Bartosz Zmarzlik w ubiegły weekend powrócił z dalekiej podróży. Po nieudanych turniejach w Pradze w teamie gorzowianina mogła pojawić się nerwowość. Słabsze występy we Wrocławiu niemal przekreśliłyby szanse Zmarzlika na kolejną obronę tytułu. Jednak 26-latek odpowiedział w najlepszy możliwy sposób - dwoma zwycięstwami.
"To był trudny, ale też fantastyczny weekend. Wraz z całym moim teamem włożyliśmy sporo pracy, aby cieszyć się z podwójnego zwycięstwa we Wrocławiu" - napisał Zmarzlik na Instagramie.
Powody do niepokoju miał też Leon Madsen. Duńczyk również nie zachwycił w Pradze, a pierwszy turniej we Wrocławiu zakończył na półfinale wskutek kontrowersyjnej decyzji. Miejsce na podium w sobotnich zawodach zrekompensowało 32-latkowi wcześniejsze niepowodzenia.
"Jestem bardzo szczęśliwy, bo wreszcie wróciłem na podium SGP. Czuję, że po niesprawiedliwej decyzji w piątek, był to dobry sposób na odbicie się. Nie mogę się doczekać kolejnych rund w Lublinie" - przekazał Madsen w social mediach.
"Widzimy się w Lublinie" - podsumował weekend z SGP Maciej Janowski, który utrzymał pozycję lidera klasyfikacji generalnej mistrzostw świata, ale też drugi turniej we Wrocławiu nie był idealny dla reprezentanta Polski. W Lublinie nie będzie już prawa do pomyłki, jeśli Janowski marzy o tytule mistrzowskim.
Jednym z kandydatów do tytułu mistrzowskiego w SGP/IMŚ w tym sezonie bez wątpienia jest również Artiom Łaguta. Rosjanin w ubiegły weekend wykorzystał fakt, że startuje w Betard Sparcie Wrocław i zdążył poznać tor na Stadionie Olimpijskim.

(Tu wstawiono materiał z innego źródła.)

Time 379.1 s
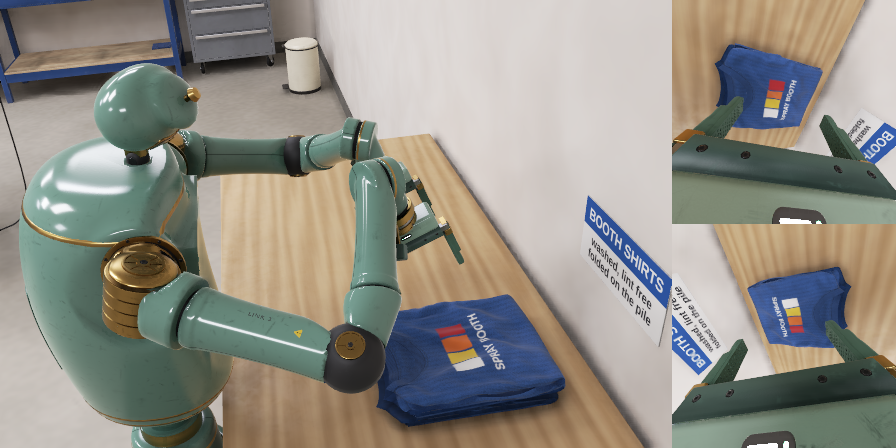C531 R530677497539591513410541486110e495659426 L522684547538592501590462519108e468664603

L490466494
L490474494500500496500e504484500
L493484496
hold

Łaguta pokazał też, że ma spory dystans do siebie, bo z humorem odniósł się do sytuacji, w której musiał w jednym z wyścigów pojechać bez siodełka. "Nowy żużlowy dwuosobowy motor" - skomentował krótko rosyjski żużlowiec.
Gorzko-słodki weekend ma za sobą inny z zawodników Betard Sparty - Tai Woffinden. Bez wątpienia Brytyjczyk chciał przed własną publicznością zaliczyć dobre występy, by włączyć się do walki o tytuł. Jednak piątkowy turniej nie ułożył się po myśli trzykrotnego mistrza świata. Co innego w sobotę, kiedy to Woffinden zameldował się w wyścigu finałowym. Furorę niezmiernie robi za to kask, którego zawodnik z Wysp używa podczas treningów.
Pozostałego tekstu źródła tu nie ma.